J.P. denied ever making such a statement, but the arbitrator gave significant weight to C.A.’s testimony and prior corroboration from management, who had looked into the issue at that time.
Victim of ‘witch hunt’
Over the course of a detailed fact-finding process, the employer collected statements from several employees, including direct witnesses. J.P. was interviewed, given chances to provide a written response, and encouraged to name any witnesses who might support him. Despite claiming he was the victim of a “witch hunt,” J.P. did not file a formal complaint himself or supply details to substantiate his claim that others were bullying him for his physical stature.
In the final analysis, the arbitrator found that J.P.’s explanations were “contradictory” and “implausible,” particularly when weighed against the “clear and compelling” evidence from co-workers. Specific remarks that J.P. acknowledged — such as references to “paki pizza” — were deemed “derogatory.” The decision also emphasized the workplace’s “very diverse” culture, concluding that J.P.’s racist language, along with his repeated acts of aggression, threatened a safe and respectful environment.

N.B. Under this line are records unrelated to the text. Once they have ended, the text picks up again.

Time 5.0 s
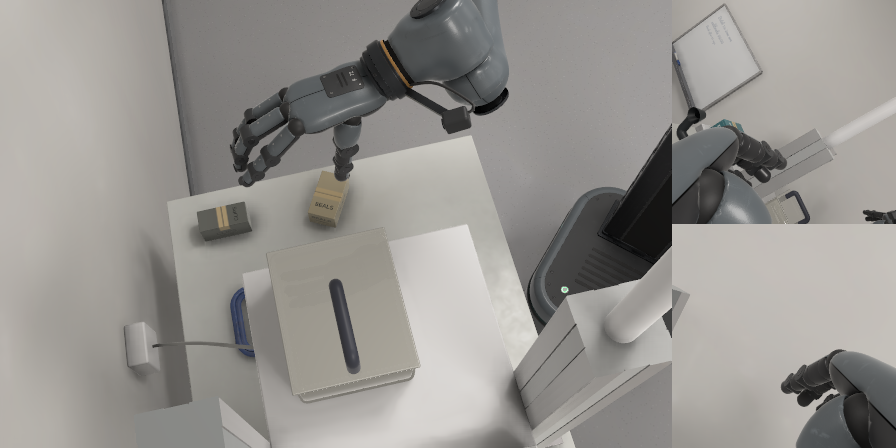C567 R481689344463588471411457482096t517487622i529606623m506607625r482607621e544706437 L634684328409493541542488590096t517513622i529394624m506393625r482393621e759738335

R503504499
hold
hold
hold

Length of investigation and push for reinstatement
Addressing arguments from the union that the employer’s investigation process took too long, the arbitrator concluded that, while it can be “extremely stressful” for a suspended employee awaiting a disciplinary outcome, the roughly one-month delay before the final decision did not invalidate the process. The arbitrator noted the complexity of harassment allegations, the employer’s due diligence in interviewing multiple witnesses, and the need for senior management approval, especially given the seriousness of potential termination.
Turning to the broader issue of remedy, the union had pushed for J.P.’s reinstatement, arguing that termination was excessive even if the allegations were proven. The arbitrator disagreed, citing the cumulative misconduct, J.P.’s lack of remorse, and his breach of the Policy just days after completing annual training. In a key section of the decision, the arbitrator noted that threats—whether intended or not—undermine workplace safety and run counter to occupational health and safety standards in Canadian workplaces.

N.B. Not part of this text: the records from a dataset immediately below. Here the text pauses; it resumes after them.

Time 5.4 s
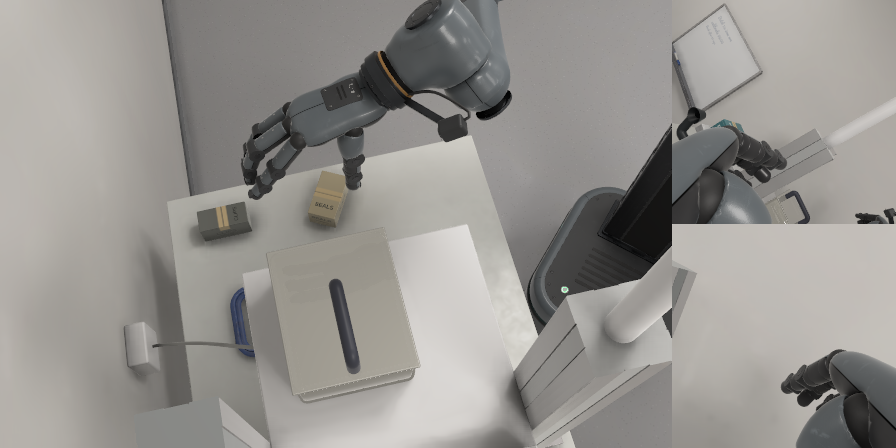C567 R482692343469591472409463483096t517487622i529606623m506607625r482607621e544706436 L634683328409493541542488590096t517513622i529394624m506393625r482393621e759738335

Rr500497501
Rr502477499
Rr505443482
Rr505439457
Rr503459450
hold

The arbitrator affirmed that each of the substantiated incidents, viewed collectively, was “heinous and unacceptable,” concluding: “Termination is the only appropriate measure.” J.P.’s further claims of widespread “shop talk” and jealousy did not sway the outcome. The arbitrator dismissed all three grievances, including one that alleged an unreasonable delay, and upheld the employer’s decision to terminate J.P.’s employment for cause.